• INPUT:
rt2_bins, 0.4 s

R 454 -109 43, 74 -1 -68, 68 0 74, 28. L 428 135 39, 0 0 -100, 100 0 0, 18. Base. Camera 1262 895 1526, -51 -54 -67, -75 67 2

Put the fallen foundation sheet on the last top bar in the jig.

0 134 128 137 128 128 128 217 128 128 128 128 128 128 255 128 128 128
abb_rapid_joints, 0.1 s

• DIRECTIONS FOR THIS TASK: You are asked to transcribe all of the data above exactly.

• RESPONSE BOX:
rt2_bins, 0.4 s

R 454 -109 43, 74 -1 -68, 68 0 74, 28. L 428 135 39, 0 0 -100, 100 0 0, 18. Base. Camera 1262 895 1526, -51 -54 -67, -75 67 2

Put the fallen foundation sheet on the last top bar in the jig.

0 134 128 137 128 128 128 217 128 128 128 128 128 128 255 128 128 128
abb_rapid_joints, 0.1 s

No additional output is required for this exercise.